Voluntariado em ação

Diante de um problema social não tão distante da nossa realidade, existem pessoas que se dispõem a fazer o que é possível para arrecadar doações, alimentar e dedicar um pouco de atenção para essas pessoas que carecem de visibilidade e de muitas vezes, afeto. Esse é o caso de Fernanda Lopes, 32 anos, que durante a pandemia se pegou refletindo sobre como as pessoas que se encontravam em situação de rua estavam conseguindo suprir suas necessidades mais básicas, visto que a maioria da população estava submetida a quarentena. A partir disso, ela decidiu por conta própria fazer a diferença e ajudar da maneira que podia, arrecadando doações e distribuindo alimento para o que precisavam. “Antes de procurar o que me motiva, eu preciso ter a consciência de que o que eu faço é o mínimo. Contudo, saber que o pouco é muito pra quem nada tem, me faz querer alcançar mais pessoas, e ver no que é simples, cada gesto de gratidão, cada um à sua maneira”, conta a voluntária.

Sair de casa em rumo a fazer o bem é ir de encontro a uma realidade que choca e traz grandes ensinamentos, durante as ações Fernanda diz ser perceptível que muitas vezes a necessidade de atenção e afeto é até maior que a de se alimentar. Ela explica que gestos simples de cuidado e de disponibilidade para escutar a existência de uma história por trás de cada uma daquelas pessoas, fazem parte do que deve ser um trabalho voluntário, para além das necessidades básicas o afeto é também importante.
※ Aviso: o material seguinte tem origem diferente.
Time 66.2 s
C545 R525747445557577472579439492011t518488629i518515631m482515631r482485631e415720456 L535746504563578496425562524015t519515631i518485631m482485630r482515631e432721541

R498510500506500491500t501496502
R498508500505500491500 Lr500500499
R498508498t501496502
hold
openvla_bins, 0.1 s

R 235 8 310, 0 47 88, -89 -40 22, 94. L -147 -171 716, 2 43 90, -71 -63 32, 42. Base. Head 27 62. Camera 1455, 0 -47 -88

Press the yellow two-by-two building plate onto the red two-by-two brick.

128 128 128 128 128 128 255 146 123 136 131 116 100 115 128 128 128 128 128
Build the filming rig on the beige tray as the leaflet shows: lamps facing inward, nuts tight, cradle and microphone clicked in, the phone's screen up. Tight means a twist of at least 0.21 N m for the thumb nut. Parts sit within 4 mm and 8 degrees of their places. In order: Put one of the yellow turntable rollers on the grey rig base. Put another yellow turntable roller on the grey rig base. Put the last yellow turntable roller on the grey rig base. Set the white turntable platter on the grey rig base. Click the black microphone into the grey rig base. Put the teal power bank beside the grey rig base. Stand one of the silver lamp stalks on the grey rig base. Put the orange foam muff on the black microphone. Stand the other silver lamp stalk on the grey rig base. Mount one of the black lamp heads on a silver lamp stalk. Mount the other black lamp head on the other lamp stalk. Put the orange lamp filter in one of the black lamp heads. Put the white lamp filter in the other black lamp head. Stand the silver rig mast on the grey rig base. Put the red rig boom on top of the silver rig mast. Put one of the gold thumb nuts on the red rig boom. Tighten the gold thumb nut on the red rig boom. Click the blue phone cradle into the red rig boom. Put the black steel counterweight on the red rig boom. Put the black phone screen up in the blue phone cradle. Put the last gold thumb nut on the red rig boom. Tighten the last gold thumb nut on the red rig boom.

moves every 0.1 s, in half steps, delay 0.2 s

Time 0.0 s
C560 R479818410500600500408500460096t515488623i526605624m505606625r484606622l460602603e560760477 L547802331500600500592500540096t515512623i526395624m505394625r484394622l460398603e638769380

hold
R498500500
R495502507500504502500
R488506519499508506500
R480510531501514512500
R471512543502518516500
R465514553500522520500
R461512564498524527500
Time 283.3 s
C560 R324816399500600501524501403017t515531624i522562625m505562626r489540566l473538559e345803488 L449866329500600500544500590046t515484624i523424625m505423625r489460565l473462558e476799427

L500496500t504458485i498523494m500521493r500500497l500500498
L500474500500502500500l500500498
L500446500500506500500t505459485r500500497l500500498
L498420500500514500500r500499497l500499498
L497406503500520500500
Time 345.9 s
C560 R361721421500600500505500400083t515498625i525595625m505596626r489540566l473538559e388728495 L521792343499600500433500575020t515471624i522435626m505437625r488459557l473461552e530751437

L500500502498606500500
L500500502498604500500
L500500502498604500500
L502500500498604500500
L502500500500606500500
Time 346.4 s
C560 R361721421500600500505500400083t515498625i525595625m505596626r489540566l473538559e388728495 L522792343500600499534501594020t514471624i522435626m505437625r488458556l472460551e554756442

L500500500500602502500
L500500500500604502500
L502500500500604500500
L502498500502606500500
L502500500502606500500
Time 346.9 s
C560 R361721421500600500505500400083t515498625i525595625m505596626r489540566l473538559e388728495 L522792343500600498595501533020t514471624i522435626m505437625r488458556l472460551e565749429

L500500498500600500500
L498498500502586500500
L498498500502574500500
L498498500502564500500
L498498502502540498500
Os desafios são grandes, vão desde encontrar pessoas realmente dispostas a se entregar à causa até os cuidados com a segurança pessoal. Ela salienta que é necessário um certo cuidado e compreensão de que muitos estão em situação de adicção e que precisam sustentar seus vícios, diante dessa situação é preciso ter cautela pois torna os voluntários vulneráveis. Uma outra dificuldade encontrada é aprender a distanciar o emocional para que seja possível continuar o trabalho.

“Tem um fator muito forte ainda dentro dessa temática, que é o envolvimento emocional. Lidar com as diversas realidades, ouvir tantas histórias e não se deixar envolver, é o que garante a volta na ação seguinte. Ficar comovido com o que se ouve e o que se vê é inevitável, mas quando ultrapassa essa linha tênue com o envolvimento, o servir se torna doloroso. Infelizmente não é possível abraçar o mundo e resolver cada história, reconciliar pai e filho, intermediar perdão ou até mesmo proporcionar uma reabilitação. É um exercício em que a consciência tem que estar plena e certa que apesar de pouco, já faço a diferença.”, afirma Fernanda.

Sarah Campos, 33, é voluntária há 5 anos no Grupo Acolher, grupo de cerca de 10 voluntários que se reúnem para fazer ações e ajudar instituições que não contam com ajudas governamentais. Dentre as dificuldades do voluntariado, Sarah destaca como principal a de conseguir doadores. “São muitas as dificuldades, mas acho que uma das maiores é conseguir atingir uma maior quantidade de doadores, é conscientizar as pessoas que tem muita gente que quer sim trabalhar, que quer sim estudar, mas o Estado não consegue suprir, e é aí que a gente entra, tentando suprir o mínimo”.